The second-place team of Daniel Porter and Jeremy Aldridge with 35.93 total pounds spider-rigged the Stowe creek area.  Half of their B’n’M (BGJP 16 feet) poles were rigged with double hair jigs and the other half with minnow rigs.  “It seems when the sun was out, just minnows were better”.  However, the hair jigs caught the bigger fish.  They found their fish by using side imaging especially to find sunken laydowns that were near deep water.  Their sponsors include B’n’M, Engel Coolers, and Silent Stalker.  The silent stalker really helped when the wind was up, and the water was choppy.  Third place went to Rick Solomon of Piqua, Ohio.  He fished by himself during the tournament and said, “If I had a net man, I may have won the tournament as I lost several big fish at the boat.”  Rick fished in sloughs up the Ouachita river that he had found studying a topo map of the lake.  He said, “by studying the map, I found three places that should be good for this time of the year” and he fished just those three areas during the tournament.  Half of his poles (B’n’M 16-foot PST) were rigged with double minnows and half with 1/8ounce jigs rigged with Southern Pro umbrella tubes, all tipped with minnows.  He fished his baits seven feet deep over 8 to 12 feet of water.  Fourth place went to Drew Scott who also fished by himself as his partner, Bill Burnett had lost his wife the week before the tournament and couldn’t make it to D’Arbonne.  Drew spider-rigged 16-foot B’n’M BGJP poles rigged with Grenada Lake Tackle jig heads and Midsouth blue-white tubes tipped with minnows.  He fished 8 to 10 feet deep in ditches that had 15 to 15 feet of water and stumps on the bottom.

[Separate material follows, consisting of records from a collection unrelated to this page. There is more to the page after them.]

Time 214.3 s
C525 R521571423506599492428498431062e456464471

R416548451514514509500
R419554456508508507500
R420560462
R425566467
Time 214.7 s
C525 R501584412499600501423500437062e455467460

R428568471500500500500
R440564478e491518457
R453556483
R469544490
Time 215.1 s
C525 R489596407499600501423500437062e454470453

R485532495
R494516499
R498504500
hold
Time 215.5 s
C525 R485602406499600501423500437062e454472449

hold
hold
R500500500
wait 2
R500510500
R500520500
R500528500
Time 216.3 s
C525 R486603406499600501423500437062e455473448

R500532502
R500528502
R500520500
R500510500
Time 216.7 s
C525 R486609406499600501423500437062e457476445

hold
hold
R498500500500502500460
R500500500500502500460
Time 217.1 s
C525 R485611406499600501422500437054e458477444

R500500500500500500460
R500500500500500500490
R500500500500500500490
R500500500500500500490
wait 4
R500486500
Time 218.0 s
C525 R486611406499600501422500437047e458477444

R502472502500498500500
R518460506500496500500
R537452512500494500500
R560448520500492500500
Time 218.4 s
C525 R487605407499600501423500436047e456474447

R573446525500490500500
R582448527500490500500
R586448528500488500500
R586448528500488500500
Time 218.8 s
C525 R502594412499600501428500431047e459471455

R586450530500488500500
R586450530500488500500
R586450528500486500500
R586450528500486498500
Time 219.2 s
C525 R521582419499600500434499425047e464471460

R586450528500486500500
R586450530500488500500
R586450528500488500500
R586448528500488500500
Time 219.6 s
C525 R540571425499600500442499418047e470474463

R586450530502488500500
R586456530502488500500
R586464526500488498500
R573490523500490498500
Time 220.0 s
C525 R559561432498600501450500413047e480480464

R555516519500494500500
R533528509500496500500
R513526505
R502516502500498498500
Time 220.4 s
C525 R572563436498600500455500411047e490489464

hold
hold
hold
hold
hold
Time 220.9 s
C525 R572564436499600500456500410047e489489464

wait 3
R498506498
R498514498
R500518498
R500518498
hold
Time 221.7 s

Some commonalities while fishing tournament days were: had to fish slow, 0.2 to 0.5 mph; the spawn was in progress, otherwise the weights would be up, and better size fish seem to be over deeper water.  

Angler of the Year (2018) went to the team of Ronnie Capps and Steve Coleman.  Ronnie and Steve won a Ranger RT188C boat with a 115 horse power Evinrude motor for AOY.  Second place went to the team of Terry and Cole Stewart, followed by Tony Hughes & Jeff Riddle, Whitey & Matt Outlaw and in 5th place the team of Rick Solomon & Mike Walters.